Tetangga Masa' Gitu itu?
Oleh: Ruby Alamanda
Sungguh miris membaca berita akhir-akhir ini. Bagaimana tidak, ditengah-tengah kehidupan yang sedang berjalan, banyaknya aktivitas manusia, tuntutan ekonomi dengan sibuknya pekerjaan, terkadang membuat orang menjadi kehabisan waktu untuk bertetangga dengan baik, dengan dasar iman kepada Allah. Menjenguk atau sekedar say hello.
Beberapa waktu lalu ditemukannya mayat ibu dan anak tinggal kerangka di Perumahan Bukit Cinere Indah, Depok, pernah dikenal sebagai rumah tinggal terbaik di mata para tetangganya. Berlokasi tepatnya di Jalan Puncak Pesanggrahan VIII, rumah itu selalu terjaga kebersihannya, juga koleksi tanamannya yang terawat. Tempo.co, 10/9/23.
Disadari atau tidak efek sistem kapitalisme yaitu salah satunya adalah membentuk manusia individualis, karena memang terkadang menjadi momok juga jika turut campur urusan tetangga, walaupun sebetulnya niat kita baik.
Kontrol masyarakat bisa berjalan dengan baik apabila ada kepedulian dan interaksi di sana. Masyarakat terbiasa dengan acara kumpulan, sholawatan, pengajian apapun yang bisa membawa mereka menjadi kumpul dengan sesama tetangga. Selain bertujuan untuk membangun sistem yang baik juga akan menjadi ladang silaturahmi antar masyarakat. Sehingga akan mudah untuk sewaktu-waktu bertemu dengan masyarakat atau bertetangga.

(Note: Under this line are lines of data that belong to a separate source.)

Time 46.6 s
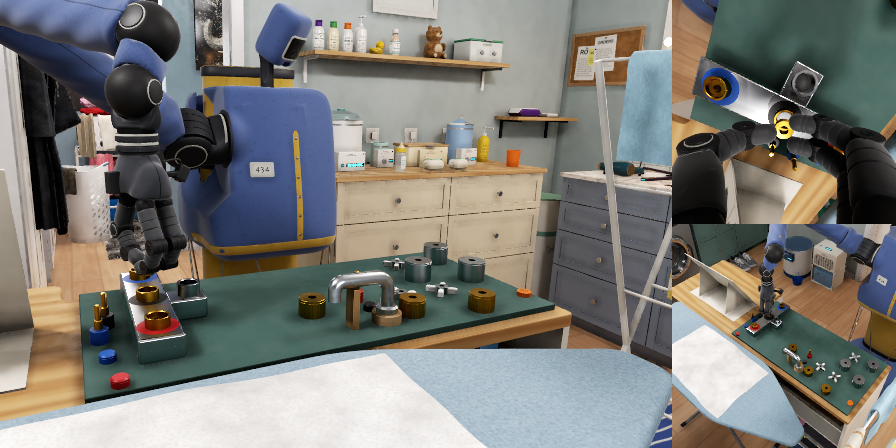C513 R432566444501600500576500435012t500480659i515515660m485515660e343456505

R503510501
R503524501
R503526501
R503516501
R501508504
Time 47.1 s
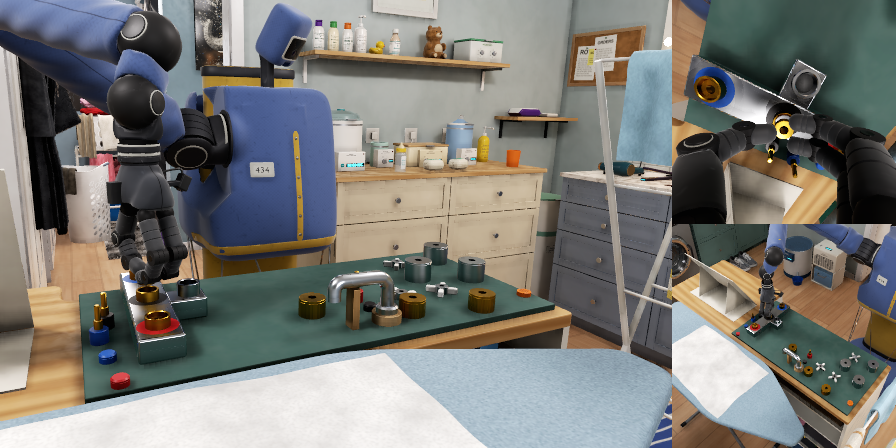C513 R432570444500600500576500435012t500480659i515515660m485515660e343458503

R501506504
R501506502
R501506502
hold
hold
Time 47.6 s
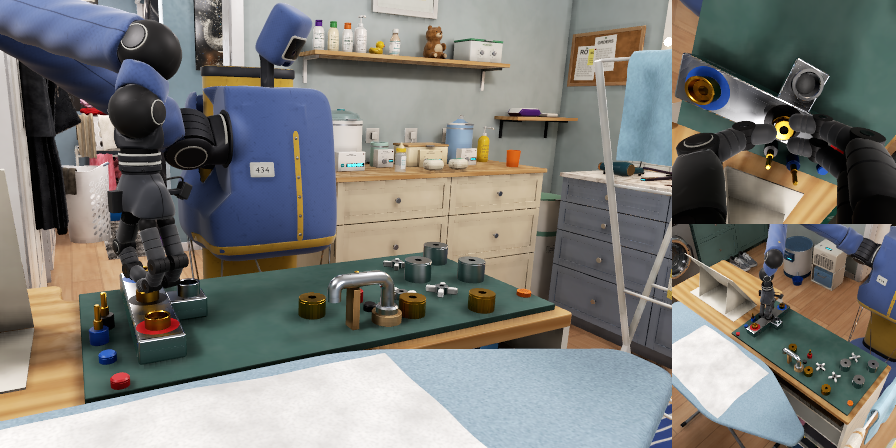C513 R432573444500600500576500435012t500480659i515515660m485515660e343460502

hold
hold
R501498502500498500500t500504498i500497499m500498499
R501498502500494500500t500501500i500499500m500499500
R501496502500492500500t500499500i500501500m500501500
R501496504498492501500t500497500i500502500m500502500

Jika manusia hanya berdiam diri dirumah maka yang terjadi adalah kurangnya komunikasi antar masyarakat, atau bahkan kehidupan bertetangga menjadi kaku, tidak luwes. Apalagi jika sudah berbenturan dengan kepentingan pribadi.
Dalam Islam di haruskan adanya jawil iman, agar suasana iman ini mewarnai kehidupan umat manusia, sehingga akan terbentuk ketakwaan individu. Dengan adanya ketakwaan individu ini secara otomatis akan membangun kesadaran individu dalam hidup bermasyarakat, sehingga ada yang disebut kontrol masyarakat. Empati dan simpati akan muncul secara otomatis, hingga kasus tetangga yang meninggal hingga berhari-hari tidak lagi berulang.

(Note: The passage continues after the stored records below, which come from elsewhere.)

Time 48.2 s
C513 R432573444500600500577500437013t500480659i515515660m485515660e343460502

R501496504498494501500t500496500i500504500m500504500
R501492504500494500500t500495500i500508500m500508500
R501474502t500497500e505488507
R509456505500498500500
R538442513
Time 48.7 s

Bahkan Rasulullah sudah mengajarkan bahwa bertetangga itu harus baik, apabila masak perbanyak kuahnya, agar bisa berbagi dengan tetangganya. Tidak sekedar menjenguk dikala sakit saja atau bahkan tidak bertegur sapa sama sekali. Hmmm.
Rasulullah SAW bersabda dalam sebuah hadist,
Artinya, "Dari Abdullah bin Amr ra, bahwa Nabi Saw bersabda, "Sebaik-baik sahabat di sisi Allah adalah mereka yang paling baik kepada sahabatnya, dan sebaik-baik tetangga di sisi Allah adalah mereka yang paling baik kepada tetangganya." (HR at-Tirmidzi).

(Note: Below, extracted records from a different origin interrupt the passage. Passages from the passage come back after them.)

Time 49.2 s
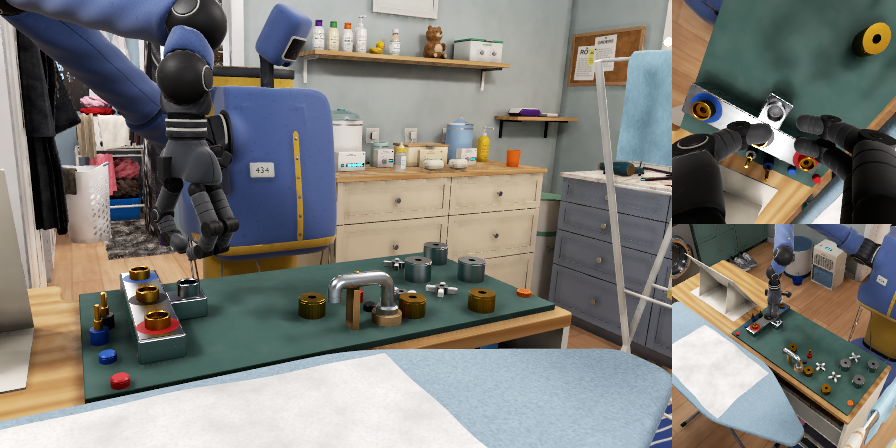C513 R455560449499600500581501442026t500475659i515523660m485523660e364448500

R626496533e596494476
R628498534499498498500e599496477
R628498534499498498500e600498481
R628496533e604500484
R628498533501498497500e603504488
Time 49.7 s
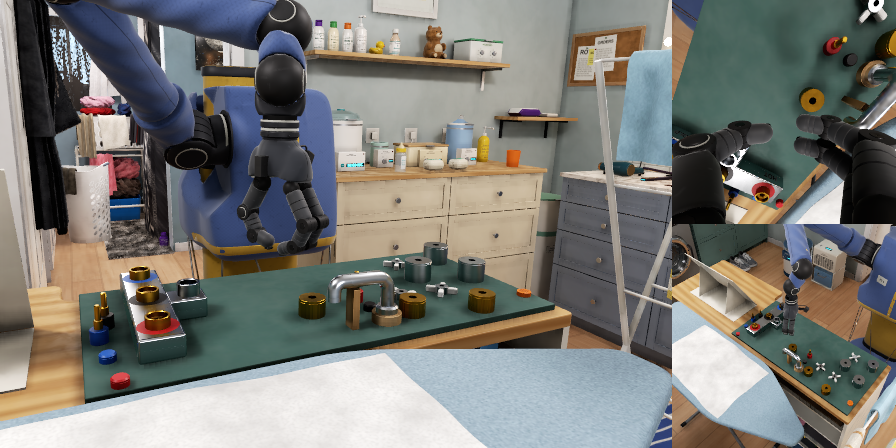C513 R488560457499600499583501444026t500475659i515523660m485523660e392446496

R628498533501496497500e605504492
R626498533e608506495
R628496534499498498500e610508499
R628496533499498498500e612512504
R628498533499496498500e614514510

Yuk, menjadi tetangga yang baik. Agar kita bisa menjadi penyalur energi positif ke masyarakat agar menjadi tetangga yang peduli. Peduli ya, bukan ikut campur masalah orang. Masalah kita saja sudah banyak, ya kan!
Wallahu a'lam bissawab.[]


Posting Komentar untuk "Tetangga Masa' Gitu itu? "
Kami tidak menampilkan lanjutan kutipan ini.